Lessons from Lincoln, Then and Now (with Diana Schaub)

Russ Roberts: and his elevation to the position of President. He is 28 years old. What is happening in the world that he is worried about? What scares him that is the focus of the speech?

Diana Schaub: Yes. So, what he sees is an increase in lawlessness, an increase in mob violence and mob rule. So, that’s the diagnosis he gives at the moment Danger.

Later in the speech, he will also talk about the dangers of the future, but the beginning of the first part of the speech is about the present danger, and that is the outbreak of mob rule. These are precautionary situations where citizens think, ‘Well, I want to get justice faster than the law allows me to do.’

And, therefore, he had cases of citizens taking the law into their own hands: hanging gamblers, hanging blacks accused of treason, hanging whites suspected of working with slaves.

And Lincoln says that this outbreak of mob rule is happening all over the country. He says it is not specific to one region.

However, interestingly, he says it is not specific to slaveholding or non-slaveholding states.

Therefore, even though he seems to be saying slavery not the cause of the outbreak, however all the examples he gives, and the fact that he introduces this important division of whether he lives in a slaveholding or non-slaveholding state, suggests to me that he really believes that slavery is the living cause of the outbreak.

Russ Roberts: Now, at this time, America is very young. It is less than 50 years old. Why does that have to do with Lincoln? What is the age of the country and the place of the country before, until now—what is the significance of that for Lincoln?

Diana Schaub: Yes. It’s clear he thinks about what it means to be a generation after the founding. Therefore, the beginning of the speech talks about the founders, what they achieved. They gave us two things. They gave us this ‘good country,’ and they gave us a political structure of freedom and rights.

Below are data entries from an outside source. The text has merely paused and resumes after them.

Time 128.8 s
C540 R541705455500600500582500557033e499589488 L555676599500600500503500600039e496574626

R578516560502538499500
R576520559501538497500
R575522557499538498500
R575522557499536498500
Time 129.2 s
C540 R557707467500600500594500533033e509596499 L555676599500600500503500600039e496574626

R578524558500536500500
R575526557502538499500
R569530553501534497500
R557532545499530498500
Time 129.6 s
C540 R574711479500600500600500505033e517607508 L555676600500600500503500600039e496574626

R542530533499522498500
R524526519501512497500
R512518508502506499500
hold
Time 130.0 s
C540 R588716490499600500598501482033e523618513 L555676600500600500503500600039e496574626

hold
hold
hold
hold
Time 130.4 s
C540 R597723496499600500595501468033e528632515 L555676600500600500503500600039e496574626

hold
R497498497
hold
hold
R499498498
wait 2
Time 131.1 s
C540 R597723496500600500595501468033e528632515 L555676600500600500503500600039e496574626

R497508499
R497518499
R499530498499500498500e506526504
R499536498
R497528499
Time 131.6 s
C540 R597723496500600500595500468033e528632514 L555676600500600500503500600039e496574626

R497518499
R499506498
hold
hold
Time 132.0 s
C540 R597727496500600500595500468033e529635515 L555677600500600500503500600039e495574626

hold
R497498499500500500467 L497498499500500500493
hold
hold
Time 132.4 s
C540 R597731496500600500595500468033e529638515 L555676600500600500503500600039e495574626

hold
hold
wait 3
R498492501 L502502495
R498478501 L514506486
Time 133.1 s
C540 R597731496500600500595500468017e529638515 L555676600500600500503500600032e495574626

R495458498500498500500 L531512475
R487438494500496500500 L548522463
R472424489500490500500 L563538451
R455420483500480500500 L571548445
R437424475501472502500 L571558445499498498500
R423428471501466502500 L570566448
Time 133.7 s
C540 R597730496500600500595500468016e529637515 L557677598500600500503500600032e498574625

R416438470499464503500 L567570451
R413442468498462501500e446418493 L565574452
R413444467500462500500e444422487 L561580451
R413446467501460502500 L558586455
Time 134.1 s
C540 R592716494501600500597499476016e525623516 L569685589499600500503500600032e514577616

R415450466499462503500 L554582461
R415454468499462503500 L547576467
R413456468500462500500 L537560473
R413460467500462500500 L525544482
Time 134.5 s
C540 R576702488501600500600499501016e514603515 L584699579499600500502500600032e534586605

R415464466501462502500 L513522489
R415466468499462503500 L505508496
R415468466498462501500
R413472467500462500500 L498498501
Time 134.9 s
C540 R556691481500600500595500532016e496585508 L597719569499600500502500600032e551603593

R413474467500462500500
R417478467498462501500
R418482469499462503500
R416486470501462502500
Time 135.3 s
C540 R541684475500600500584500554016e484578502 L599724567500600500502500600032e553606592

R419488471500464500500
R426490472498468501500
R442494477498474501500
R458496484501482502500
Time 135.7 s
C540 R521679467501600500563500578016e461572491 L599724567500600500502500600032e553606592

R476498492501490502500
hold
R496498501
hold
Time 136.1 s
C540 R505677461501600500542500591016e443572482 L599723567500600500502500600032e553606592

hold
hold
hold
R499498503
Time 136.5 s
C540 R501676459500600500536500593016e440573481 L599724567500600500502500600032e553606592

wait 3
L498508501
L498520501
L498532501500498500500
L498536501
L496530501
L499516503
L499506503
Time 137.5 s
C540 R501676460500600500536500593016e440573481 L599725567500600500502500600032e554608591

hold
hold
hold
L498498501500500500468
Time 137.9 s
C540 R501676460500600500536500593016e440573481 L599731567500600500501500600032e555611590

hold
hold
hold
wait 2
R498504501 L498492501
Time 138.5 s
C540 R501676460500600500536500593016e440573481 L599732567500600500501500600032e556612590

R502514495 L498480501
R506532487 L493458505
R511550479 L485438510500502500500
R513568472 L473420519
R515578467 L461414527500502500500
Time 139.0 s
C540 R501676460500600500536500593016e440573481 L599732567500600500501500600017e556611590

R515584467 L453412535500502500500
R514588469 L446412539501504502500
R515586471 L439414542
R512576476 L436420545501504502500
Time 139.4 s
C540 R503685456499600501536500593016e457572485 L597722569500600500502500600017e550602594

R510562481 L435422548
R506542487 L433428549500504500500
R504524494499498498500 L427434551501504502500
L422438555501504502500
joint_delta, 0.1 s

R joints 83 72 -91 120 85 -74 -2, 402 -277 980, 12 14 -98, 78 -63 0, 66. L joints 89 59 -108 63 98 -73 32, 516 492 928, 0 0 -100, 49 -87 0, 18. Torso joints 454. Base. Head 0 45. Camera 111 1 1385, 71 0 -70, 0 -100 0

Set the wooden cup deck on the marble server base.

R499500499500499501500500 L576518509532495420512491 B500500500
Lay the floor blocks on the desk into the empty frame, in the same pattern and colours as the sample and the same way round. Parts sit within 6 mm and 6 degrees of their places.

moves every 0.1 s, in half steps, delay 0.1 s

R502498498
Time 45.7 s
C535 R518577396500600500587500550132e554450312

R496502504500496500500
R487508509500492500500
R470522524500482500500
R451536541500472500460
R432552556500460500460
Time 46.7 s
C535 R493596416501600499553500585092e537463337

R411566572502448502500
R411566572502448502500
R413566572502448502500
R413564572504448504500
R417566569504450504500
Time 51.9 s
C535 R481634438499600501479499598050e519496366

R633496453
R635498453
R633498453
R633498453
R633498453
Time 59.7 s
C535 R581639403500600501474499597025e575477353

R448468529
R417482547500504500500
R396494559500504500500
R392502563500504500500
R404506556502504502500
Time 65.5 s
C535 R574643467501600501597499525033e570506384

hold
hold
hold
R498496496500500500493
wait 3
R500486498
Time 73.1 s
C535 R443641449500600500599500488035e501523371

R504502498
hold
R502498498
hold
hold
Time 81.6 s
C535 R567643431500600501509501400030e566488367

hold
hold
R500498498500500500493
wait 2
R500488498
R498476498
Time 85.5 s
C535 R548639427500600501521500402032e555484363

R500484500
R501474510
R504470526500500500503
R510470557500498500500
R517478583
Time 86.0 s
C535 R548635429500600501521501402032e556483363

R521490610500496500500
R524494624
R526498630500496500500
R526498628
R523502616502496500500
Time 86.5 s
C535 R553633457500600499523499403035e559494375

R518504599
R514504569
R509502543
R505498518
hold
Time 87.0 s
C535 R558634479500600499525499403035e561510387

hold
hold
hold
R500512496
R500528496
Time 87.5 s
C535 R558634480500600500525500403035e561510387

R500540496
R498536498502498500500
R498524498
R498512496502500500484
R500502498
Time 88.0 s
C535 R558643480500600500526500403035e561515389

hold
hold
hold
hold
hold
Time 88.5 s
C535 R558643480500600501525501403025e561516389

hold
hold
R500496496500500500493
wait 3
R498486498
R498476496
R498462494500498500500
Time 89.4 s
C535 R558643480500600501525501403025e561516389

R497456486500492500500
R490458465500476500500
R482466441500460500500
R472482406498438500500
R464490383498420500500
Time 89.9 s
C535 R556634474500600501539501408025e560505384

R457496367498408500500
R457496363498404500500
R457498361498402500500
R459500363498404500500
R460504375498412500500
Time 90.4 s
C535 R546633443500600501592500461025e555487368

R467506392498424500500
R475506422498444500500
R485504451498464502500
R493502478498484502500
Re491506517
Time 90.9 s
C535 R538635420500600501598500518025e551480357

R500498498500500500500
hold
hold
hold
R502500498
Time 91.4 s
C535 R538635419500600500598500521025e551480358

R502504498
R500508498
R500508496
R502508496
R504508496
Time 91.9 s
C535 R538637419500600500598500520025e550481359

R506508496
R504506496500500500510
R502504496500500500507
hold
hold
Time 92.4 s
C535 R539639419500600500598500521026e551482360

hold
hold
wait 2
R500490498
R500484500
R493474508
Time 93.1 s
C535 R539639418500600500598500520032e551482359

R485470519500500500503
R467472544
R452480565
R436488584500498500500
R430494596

And, what he is saying is that we—he means his generation—are the fortunate inheritors of these two good things. And, he, in that first presentation, seems to be suggesting that the Founders do the hard work. And, like inheritance, we just have to do it pass on these things in the next generation.

So, he says, you know: They were a brave and strong and patriotic generation, and it’s ours. only to convey these. As if that it’s easy something you have to do.

So, his the first one the introduction says: Let’s continue this thing. OK? Our job is a repair job.

And then, as the talk goes on, it becomes clear that the repair job can be a very difficult job.

Therefore, at the end of the speech, he will return to the Founder and explain how the passions of the few and the many cooperated during the Founder’s time to make the Foundation possible.

Therefore, he says that for the few, their desire was not satisfied by this great experiment, and their individual desire was inextricably related to this great cause of establishing self-government.

And for many, he says they can hate the British, and that united them. And dangerous passions like hatred and revenge played a beneficial role during the founding.

So, in a way, I think his argument is that the Foundation was aware of some kind of fraud. But, what happens in the future in the post-establishment generations is that those desires can no longer play the same role of utility.

Therefore, there is a risk that the passions of a few will take a different direction. OK? If you can’t be famous as a Founder, well, you can be famous as a destroyer, you know, Alexander, Caesar, Napoleon.

And, for many, what happens is that those passions are part of human nature. They will continue to be there–hatred and revenge and jealousy, envy. But, now those will be directed inward against other Americans.

So, his ultimate claim is that the task, in fact, of future generations – of post-establishment generations – is to put the project of self-government on a new foundation, not a radical foundation, but a foundation. the reason.

And that is the greatest demand that Lincoln made of the citizens of America.

So, I think you’re calling for a kind of–I don’t know–a refinement, a spiritualization of the autonomy project, and really showing that autonomy to the country. collection it depends on the existence of the people who govern themselves; and that means the importance of thinking over love in the human soul.